Citation: The American Journal of Tropical Medicine and Hygiene 102, 4; 10.4269/ajtmh.19-0920
Case 2.
A 68-year-old man presented with an episode of syncope and VT, which was reversed with electrical cardioversion, during a recent trip to his hometown in Ceará, Brazil. He has been followed up because of Chagas heart disease in Rio de Janeiro and had no previous cardiac symptoms. Electrocardiogram showed sinus rhythm, low voltage, complete right bundle block, left anterior fascicular block, anterolateral electrically inactive area, and primary T-wave changes (Figure 2A). Echocardiogram (Figure 2B) showed moderate LV systolic dysfunction with apical aneurysm. After cardioversion, he underwent coronary angiography, and although only a myocardial bridge with coronary spasm was present in the anterior descending artery, an angioplasty with stent implantation was performed. Eight days later, he had a new episode of VT (Figure 2A) with spontaneous reversal and an ICD was indicated. Cardiac magnetic resonance demonstrated apical aneurysm and inferolateral mesoepicardial fibrosis (Figure 2C). T1 mapping showed diffuse interstitial fibrosis with elevated native T1 and extracellular volume (Figure 2D). Technetium-99m sestamibi single-photon emission computed tomography evidenced apical and inferolateral hypoperfusion in rest. After ICD implantation, he was released with no symptoms using regular medications plus amiodarone and clopidogrel.
Multimodality imaging assessment (case 2). (A) Electrocardiogram shows sinus rhythm, low voltage, complete right bundle block, left anterior fascicular block, anterolateral electrically inactive area, and primary T-wave changes. Details in the bottom-right corner depict the episode of sustained ventricular tachycardia. (B) Echocardiography with strain analysis shows apical dyskinesis. (C) Cardiac magnetic resonance (CMR) demonstrated apical aneurysm and inferolateral mesoepicardial fibrosis with late gadolinium enhancement. (D) CMR T1 mapping shows longer native T1 and elevated extracellular volume.

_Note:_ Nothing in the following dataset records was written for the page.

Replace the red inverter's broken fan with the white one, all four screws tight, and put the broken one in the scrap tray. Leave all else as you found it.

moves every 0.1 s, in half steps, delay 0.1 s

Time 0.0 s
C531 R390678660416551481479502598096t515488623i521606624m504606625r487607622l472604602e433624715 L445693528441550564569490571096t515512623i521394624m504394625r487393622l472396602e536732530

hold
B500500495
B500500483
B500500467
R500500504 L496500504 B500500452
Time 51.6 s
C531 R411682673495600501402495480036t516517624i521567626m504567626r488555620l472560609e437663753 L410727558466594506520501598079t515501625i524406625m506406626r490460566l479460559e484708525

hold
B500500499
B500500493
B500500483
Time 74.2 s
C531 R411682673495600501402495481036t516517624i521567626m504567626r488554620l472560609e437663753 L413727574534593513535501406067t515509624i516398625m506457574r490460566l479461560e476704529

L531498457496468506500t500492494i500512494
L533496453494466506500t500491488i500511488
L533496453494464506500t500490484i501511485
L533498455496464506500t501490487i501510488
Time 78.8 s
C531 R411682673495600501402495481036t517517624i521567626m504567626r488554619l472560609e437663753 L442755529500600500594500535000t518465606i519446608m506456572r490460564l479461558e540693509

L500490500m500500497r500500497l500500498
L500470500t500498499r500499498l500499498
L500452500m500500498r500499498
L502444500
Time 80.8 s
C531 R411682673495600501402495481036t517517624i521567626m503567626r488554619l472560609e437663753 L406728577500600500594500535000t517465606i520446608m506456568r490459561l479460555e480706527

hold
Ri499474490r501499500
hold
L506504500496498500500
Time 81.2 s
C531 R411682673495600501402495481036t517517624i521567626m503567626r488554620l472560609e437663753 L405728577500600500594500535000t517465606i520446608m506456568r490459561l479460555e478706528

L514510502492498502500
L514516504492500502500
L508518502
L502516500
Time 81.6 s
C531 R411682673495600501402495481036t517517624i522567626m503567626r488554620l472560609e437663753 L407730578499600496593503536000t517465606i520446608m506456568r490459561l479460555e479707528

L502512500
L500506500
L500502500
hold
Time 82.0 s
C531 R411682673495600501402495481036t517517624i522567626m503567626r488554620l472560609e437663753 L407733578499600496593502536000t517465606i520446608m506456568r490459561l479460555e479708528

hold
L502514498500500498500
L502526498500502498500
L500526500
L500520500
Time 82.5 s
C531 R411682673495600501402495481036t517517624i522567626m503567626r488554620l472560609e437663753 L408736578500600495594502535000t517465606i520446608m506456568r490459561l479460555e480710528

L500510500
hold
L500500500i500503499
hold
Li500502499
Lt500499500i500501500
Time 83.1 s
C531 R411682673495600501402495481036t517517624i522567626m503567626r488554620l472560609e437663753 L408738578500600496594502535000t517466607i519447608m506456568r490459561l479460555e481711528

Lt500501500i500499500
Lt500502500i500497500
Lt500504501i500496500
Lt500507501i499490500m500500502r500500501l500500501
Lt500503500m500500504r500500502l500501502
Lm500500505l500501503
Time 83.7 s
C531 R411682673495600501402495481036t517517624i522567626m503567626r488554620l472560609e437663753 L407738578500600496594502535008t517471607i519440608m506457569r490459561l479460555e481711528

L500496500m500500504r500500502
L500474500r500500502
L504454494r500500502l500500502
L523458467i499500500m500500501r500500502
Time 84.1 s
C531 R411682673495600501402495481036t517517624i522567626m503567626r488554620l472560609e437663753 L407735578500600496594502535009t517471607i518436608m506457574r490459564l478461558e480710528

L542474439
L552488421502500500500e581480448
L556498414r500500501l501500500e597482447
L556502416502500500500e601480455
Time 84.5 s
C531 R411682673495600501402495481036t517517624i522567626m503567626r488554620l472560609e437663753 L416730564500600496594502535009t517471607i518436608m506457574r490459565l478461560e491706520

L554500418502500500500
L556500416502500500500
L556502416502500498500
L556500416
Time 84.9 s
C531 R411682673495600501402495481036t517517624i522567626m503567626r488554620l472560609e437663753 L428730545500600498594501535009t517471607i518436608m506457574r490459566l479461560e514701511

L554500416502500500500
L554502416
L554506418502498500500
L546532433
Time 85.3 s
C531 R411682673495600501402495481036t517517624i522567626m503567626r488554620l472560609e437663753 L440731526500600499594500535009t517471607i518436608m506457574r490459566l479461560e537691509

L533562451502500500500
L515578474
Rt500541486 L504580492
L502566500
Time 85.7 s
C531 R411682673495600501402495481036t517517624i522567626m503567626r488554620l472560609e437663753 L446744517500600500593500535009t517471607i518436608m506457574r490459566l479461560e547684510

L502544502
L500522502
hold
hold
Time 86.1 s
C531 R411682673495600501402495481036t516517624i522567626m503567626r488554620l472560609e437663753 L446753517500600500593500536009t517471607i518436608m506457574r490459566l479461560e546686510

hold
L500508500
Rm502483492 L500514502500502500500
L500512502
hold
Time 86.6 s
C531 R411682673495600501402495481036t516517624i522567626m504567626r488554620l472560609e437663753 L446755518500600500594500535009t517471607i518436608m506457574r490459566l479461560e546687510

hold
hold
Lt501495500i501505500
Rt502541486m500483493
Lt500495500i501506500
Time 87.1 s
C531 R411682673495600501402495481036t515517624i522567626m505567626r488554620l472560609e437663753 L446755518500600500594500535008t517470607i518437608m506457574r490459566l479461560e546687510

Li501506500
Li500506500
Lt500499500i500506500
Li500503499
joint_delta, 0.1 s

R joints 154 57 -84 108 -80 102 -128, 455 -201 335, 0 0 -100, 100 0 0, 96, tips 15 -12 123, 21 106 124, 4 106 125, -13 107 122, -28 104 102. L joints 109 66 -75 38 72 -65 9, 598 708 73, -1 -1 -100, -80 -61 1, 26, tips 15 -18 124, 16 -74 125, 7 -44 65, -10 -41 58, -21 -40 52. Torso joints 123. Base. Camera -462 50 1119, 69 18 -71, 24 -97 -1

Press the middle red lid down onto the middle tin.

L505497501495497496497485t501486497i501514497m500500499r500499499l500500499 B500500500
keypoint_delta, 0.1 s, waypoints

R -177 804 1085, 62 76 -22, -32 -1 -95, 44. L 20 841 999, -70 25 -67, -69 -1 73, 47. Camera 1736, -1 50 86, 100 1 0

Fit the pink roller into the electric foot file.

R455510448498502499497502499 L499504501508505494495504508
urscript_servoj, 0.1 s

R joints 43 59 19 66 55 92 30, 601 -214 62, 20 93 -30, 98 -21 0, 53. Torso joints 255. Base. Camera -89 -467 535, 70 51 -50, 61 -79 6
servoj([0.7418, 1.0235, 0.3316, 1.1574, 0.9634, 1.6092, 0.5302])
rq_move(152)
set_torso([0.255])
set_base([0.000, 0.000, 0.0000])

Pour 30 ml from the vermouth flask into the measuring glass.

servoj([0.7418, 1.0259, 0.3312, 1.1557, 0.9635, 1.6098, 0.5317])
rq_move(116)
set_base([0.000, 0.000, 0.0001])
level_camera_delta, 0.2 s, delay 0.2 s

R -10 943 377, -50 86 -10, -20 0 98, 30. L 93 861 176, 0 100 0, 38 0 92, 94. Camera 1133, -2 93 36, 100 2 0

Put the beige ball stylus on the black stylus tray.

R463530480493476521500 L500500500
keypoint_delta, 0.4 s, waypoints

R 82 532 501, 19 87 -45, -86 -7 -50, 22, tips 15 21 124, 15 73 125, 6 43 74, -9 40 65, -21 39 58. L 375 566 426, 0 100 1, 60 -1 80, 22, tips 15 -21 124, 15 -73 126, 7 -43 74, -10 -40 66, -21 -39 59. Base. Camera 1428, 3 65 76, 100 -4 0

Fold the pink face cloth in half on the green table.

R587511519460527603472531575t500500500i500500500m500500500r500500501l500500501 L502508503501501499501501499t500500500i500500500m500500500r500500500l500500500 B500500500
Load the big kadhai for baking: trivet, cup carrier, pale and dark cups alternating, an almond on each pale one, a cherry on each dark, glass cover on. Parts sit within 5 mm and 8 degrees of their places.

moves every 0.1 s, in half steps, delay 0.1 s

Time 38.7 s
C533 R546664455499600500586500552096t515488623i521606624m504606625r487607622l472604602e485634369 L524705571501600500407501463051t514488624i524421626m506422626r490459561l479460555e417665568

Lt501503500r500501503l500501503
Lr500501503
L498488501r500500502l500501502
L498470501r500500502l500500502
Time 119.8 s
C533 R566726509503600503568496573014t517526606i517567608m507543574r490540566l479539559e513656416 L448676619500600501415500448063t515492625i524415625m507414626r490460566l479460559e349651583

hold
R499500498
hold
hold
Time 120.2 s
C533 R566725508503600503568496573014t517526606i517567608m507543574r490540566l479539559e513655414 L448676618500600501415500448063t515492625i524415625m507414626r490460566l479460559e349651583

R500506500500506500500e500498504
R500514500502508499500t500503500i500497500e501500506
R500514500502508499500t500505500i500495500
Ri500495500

Citation: The American Journal of Tropical Medicine and Hygiene 102, 4; 10.4269/ajtmh.19-0920
DISCUSSION
Patients with chronic Chagas heart disease often present with angina-like symptoms associated with ischemic changes in ECG and segmental contractile dysfunction, which makes the differential diagnosis of coronary heart disease quite difficult.1 Although the possibility of associated lesions should be considered, these patients usually have normal coronaries, and their ischemia-like symptoms can be explained by coronary microvascular abnormalities. The appropriate diagnosis should be pursued to avoid overtreatment, as in case 2 who underwent a coronary stent implantation.
In the emergency department, patients with Chagas heart disease may present with syncope due to ventricular arrhythmia or even sudden cardiac arrest (SCA), mimicking an ACS. Scar-mediated reentry is the most common mechanism for VT in Chagas heart disease and occurs as a result of myocardial fibrosis, which is a strong predictor of major adverse outcomes.2,3 The aforementioned cases illustrate the use of CMR with LGE to help in the differential diagnosis. In Chagas heart disease, the pattern of LGE is usually mesoepicardial or transmural and the most frequent localizations are apical or inferobasal segments of the LV, which differs from ischemic cardiomyopathies, in which LGE matches a coronary territory distribution with a subendocardial fibrosis pattern.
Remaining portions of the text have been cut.